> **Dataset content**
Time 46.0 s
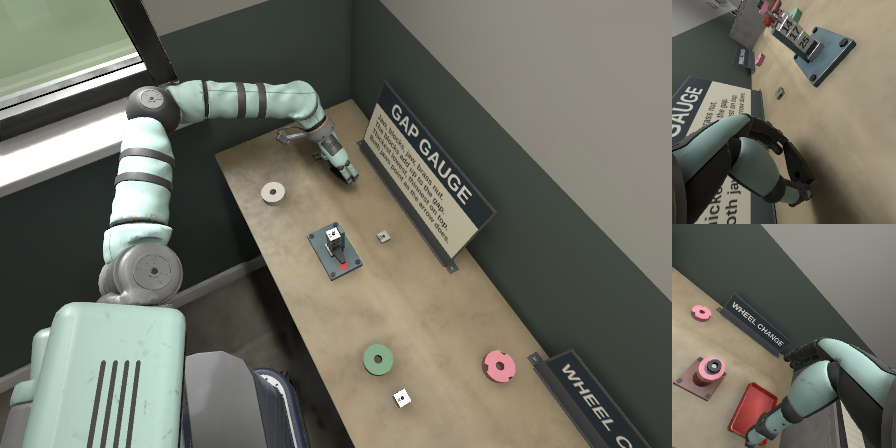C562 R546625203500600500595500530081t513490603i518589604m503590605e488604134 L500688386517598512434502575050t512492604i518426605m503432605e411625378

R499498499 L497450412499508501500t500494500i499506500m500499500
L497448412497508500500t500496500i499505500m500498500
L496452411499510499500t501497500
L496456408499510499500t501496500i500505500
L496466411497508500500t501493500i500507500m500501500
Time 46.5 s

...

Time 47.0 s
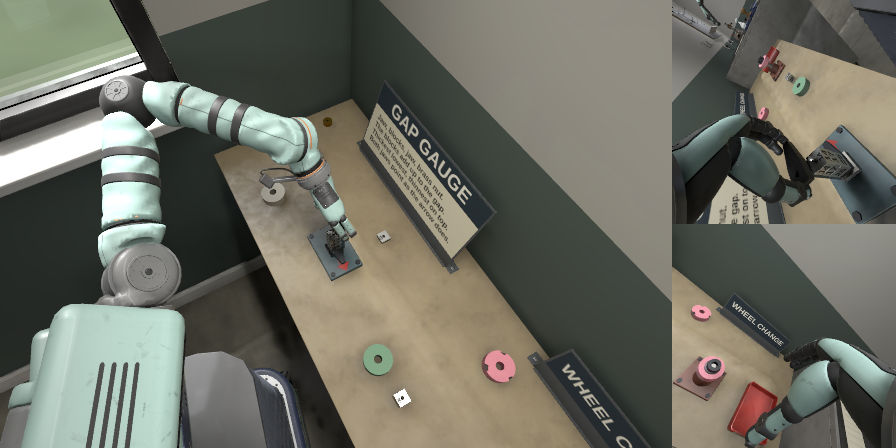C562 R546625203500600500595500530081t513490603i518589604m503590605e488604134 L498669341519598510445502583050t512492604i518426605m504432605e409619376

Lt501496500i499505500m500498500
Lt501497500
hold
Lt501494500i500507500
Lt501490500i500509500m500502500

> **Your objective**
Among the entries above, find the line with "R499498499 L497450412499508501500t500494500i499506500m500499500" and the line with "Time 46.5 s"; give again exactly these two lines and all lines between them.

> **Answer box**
R499498499 L497450412499508501500t500494500i499506500m500499500
L497448412497508500500t500496500i499505500m500498500
L496452411499510499500t501497500
L496456408499510499500t501496500i500505500
L496466411497508500500t501493500i500507500m500501500
Time 46.5 s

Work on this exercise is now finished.